It says much about the riveting urgency of this new film from the brother/sister team of Shlomi and Ronit Elkabetz that, although their movie takes place entirely within the confines of a drab Israeli office building and courtroom and lasts for nearly two hours, it will keep intelligent adult audiences (who either understand Hebrew or are willing to read subtitles) alert, captivated and probably very angry for its entirety. "Gett," you see, is the word for divorce in Hebrew, and a gett is exactly what our heroine Viviane cannot get from her intransigent husband nor from the court made up of three rabbis at whose feet she pleads. Can it be true that, in Israel today, there is neither civil marriage nor civil divorce? That's what happens when a government-sponsored religion asserts far too much control.

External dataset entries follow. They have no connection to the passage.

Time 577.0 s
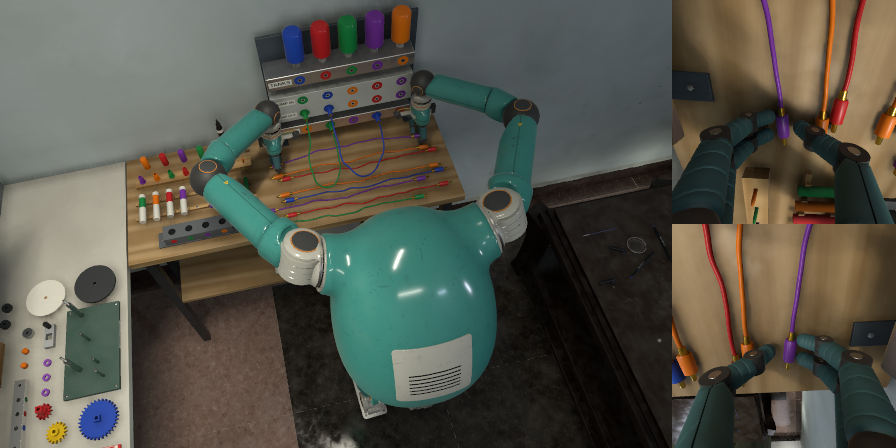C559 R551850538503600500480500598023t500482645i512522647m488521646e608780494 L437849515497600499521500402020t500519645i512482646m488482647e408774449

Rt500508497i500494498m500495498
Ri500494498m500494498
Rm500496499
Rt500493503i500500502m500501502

The Elkabetz siblings (shown at right, with Ronit on the left) deserve thanks for bringing this situation to our attention and praise for doing it so damned well. Acting as writers and directors, the two have created in GETT: THE TRIAL OF VIVIANE AMSALEM a testament to a culture that, for whatever else it has gotten right, remains both misogynist and backward in its placement of religion above law, and men above women. What the Elkabetzes have managed so cleverly and intuitively via showing us only the lengthy trial -- it goes on over a period of years -- is nothing less than a dissection of a huge slice of Israeli culture and social mores involving law, family, marriage, religion, synagogue life and the place of women in all of this.
So much is packed into this single trial that pits wife and her lawyer against husband and his (that lawyer is actually a would-be rabbi who is also the husband's brother). Witnesses include a couple of her family members and his neighbor, the neighbor's wife (who commands, haltingly but thoroughly, her definitive scene), and a few others, each of whom plays a distinctive and necessary part in demonstrating what Viviane (played provocatively and well by Ms Elkabetz, shown above, with her lawyer, beautifully played by Menashe Noy), and by extension Israeli women, are up against.
The husband is played by an actor, Simon Abkarian, whom we more often see as the hero in his films (The Army of Crime, Yes). He is equally fine here, playing a pungent and quietly nasty piece of manhood.
As the trial moves onwards, we piece together more and more of what this marriage was about, as well as how the state forever insists upon a kind of hypocritical reverence of god and the male and how this creeps into nearly every piece of cultural, social and personal life.
The smart screenplay uses its characters, including its triad of judges (above) both as living, breathing beings who matter and to point up the inconsistencies and inequities of Israeli life and law. Each new witness and scene opens up a different can or worms or nest of vipers. And the reactions to all of this by the various personages at the trial makes the movie a nonstop roller-coaster of ups, downs and surprises.
Only at the film's final scene, which for some reason focuses suddenly on the actors' feet, does the movie falter a bit. I must be missing something, but I failed to understand the significance here. This is relatively minor cavil, however, for otherwise this film is eye-opening, moving and sometime shocking.
Gett: The Trial of Vivane Amsalem -- from Music Box Films and running 115 minutes -- opens this Friday, February 13, in New York City (at the Lincoln Plaza Cinema), Los Angeles (at Laemmle's Royal), and Delray (Movies of Delray) and Lake Worth (Movies of Lake Worth) Florida. To see all currently scheduled playdates, cities and theaters, click here and then click on the word THEATERS midway down your screen.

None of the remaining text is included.